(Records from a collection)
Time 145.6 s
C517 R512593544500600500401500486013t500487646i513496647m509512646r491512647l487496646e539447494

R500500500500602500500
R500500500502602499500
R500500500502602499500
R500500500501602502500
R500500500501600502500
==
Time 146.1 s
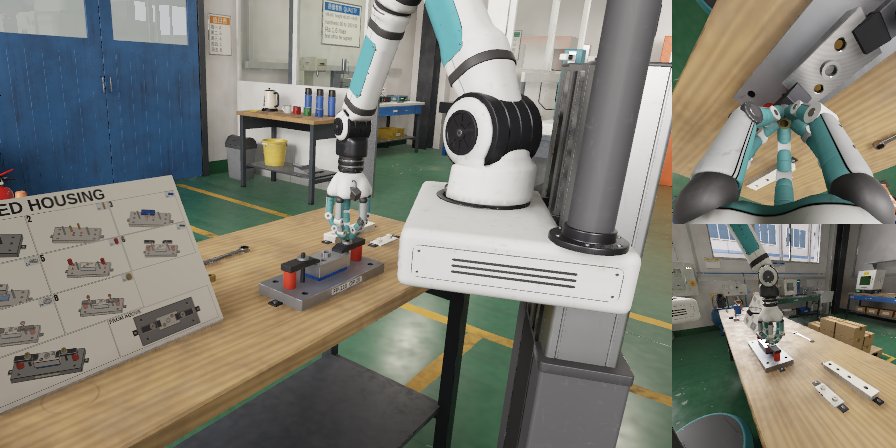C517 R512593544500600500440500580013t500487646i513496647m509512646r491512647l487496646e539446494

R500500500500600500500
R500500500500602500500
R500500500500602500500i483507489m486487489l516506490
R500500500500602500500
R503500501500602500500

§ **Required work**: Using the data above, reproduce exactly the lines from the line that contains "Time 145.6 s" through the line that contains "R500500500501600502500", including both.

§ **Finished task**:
Time 145.6 s
C517 R512593544500600500401500486013t500487646i513496647m509512646r491512647l487496646e539447494

R500500500500602500500
R500500500502602499500
R500500500502602499500
R500500500501602502500
R500500500501600502500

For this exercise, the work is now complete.